Oyuncuların filmi çıktıktan sonra tiyatroya olan ilgisi biter ve kimse izlemek istemez korkusuyla mı, yoksa başka sebepler mi? Burasını bilemem. Bu durum kişiye göre değişir fakat kesin ve net söyleyeceğim bir şey var ki; o da bunca oyuna, kitaba, tiyatroya, filmlere rağmen Ferhan Şensoy’u sadece ve sadece Pardon filmi ile popüler kültüre tanıtmış olması…
Ayrıca Ferhan Abimizin ardından Nusret Abimizi de kaybettik. Yani Nusret Çetinel’i…
Onu da Nuri Gökaşan’ın bir sosyal medya gönderisi ile fark ettim. Nusret abimizin de yeri ayrıydı fakat gündeme gelmeyen, sessiz sakin işini yapan bir sanatçıydı. Birçok film ve dizilerde onun dublajı ile yaşadık. İşte popüler kültürün, özellikle ülkemize etkisi bu şekilde. Spor diyince akla sadece futbolun gelmesi gibi, sanatçı diyince de aklımıza sadece şarkıların gelmesi oluyor. Aktör diyince dizi oyuncuları… Hepsinin özü olan tiyatrolara verdiğimiz önem ne yazık ki bu kadar… Çoğunu tanımıyoruz ya da tesadüfen tanıdık.

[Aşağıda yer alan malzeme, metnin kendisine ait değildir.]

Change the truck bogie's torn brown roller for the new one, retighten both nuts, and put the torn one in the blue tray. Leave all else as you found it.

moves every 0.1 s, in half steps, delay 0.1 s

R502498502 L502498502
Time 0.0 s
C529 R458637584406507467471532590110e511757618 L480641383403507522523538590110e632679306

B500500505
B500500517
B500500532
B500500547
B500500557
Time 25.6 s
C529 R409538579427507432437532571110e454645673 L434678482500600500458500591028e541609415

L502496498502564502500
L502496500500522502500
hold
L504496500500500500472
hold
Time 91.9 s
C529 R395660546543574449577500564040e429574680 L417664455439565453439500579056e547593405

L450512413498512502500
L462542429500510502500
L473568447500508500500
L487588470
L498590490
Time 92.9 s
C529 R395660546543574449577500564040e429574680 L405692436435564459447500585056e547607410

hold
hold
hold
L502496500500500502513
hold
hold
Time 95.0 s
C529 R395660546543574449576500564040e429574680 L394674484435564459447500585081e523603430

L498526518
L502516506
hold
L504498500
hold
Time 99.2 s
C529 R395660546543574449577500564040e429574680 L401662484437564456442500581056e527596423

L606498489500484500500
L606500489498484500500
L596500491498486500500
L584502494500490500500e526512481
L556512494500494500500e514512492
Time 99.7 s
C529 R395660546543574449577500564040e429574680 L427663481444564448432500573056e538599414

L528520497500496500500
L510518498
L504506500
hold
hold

Aslen dürüst olmak gerekirse, 2007 senesinde piyasadaki yerini alan Crysis’in Türkçe dublajı beni etkilemişti. GTA serisine mod yaptığım o dönemlerde, teknik olarak oyunları programlamaya ilk kez giriştiğim dönemlerdi. “Bir oyuna böyle özellikler katılabiliyor muydu?” demeye başlamıştım. Sürekli televizyonlarda seslerini duyduğumuz isimler bir oyundaydı. O an araştırdığımda ses sanatçılarının tiyatro kökenli oyuncular olduğu öğrendim. Zamanla birçok tiyatro oyunlarına da, bu PC oyunu sayesinde izleyici olarak katıldım.
Bahtiyar Engin, Nuri Gökaşan, Reha Özcan, Erkan Can, Fatih Paşalı, Cem Davran vs… gibi birçok ismi sahnede canlı canlı görmek ve oyun sonunda kulis çıkışında o insanları beklemek, sohbetler etmek, hatta ortak noktamızın olduğunu öğrenip birlikte dost olmak ve bize kattıkları… Gerçekten paha biçilemez deneyimlerdi. Bunu bile bir izleyici olarak tiyatroya borçlu oldum.

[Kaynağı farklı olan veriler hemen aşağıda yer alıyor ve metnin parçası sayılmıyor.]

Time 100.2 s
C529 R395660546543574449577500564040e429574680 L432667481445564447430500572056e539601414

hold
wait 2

Çoğu insan, televizyonlarda gördüğü insanları tanımak ister. Bu da böyle sunulan bir fırsat işte. Oyunlarını canlı canlı izleyip farklı deneyimler yaşamak, onları abes bir koruma ordusu olmadan tanıyabilmek bambaşka bir duygu.

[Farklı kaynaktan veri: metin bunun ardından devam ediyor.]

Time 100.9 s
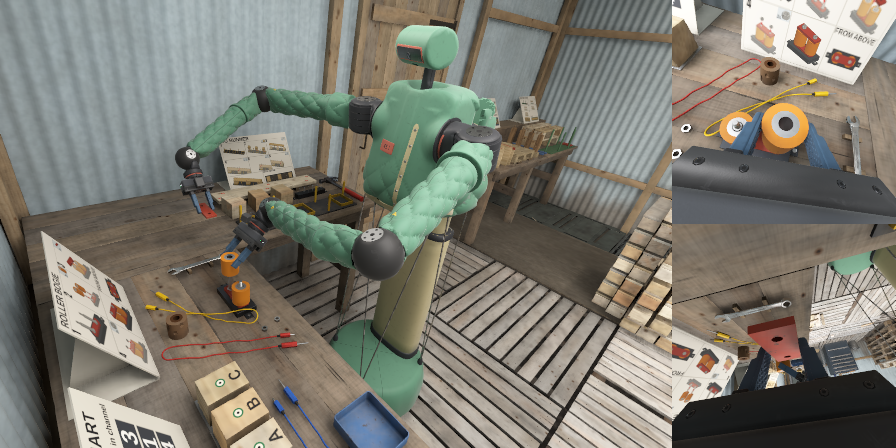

Ferhan abiyi bir daha göremeyeceğiz fakat geride kalanları görebilmek, onlara aldığımız biletler ile destek olmak… Özellikle bu pandemi sürecinde yanlarında olmak, işte gerçek saygınlığı, sevgiyi ve hayranlığı böyle sunarak oluyor bence.
Çocukluğumda tiyatroyu takip eden ve bizi oraya her hafta ya da her ay götüren bir ilkokul öğretmenimiz vardı. O zamanlar neden tiyatroya önem verdiğini ve vermemiz gerektiğini şimdi daha net anlıyorum.
Son olarak Nuri Gökaşan’a da konu gelmişken içimde kalan bir şeyi belirtmek istiyorum. Ona karşı söyleme cesareti bile bulamadım fakat “Adam ADAM” adlı tiyatro oyununun, o derinlikteki bir eserin, film olmaması bile bence Türk sineması için çok büyük bir kayıp…
Her şeye rağmen saygı ve sevgiyle… Ferhan Şensoy, Rasim Öztekin ve Nusret Çetinel… Sonsuza kadar hatıranız bizlerle yaşayacak.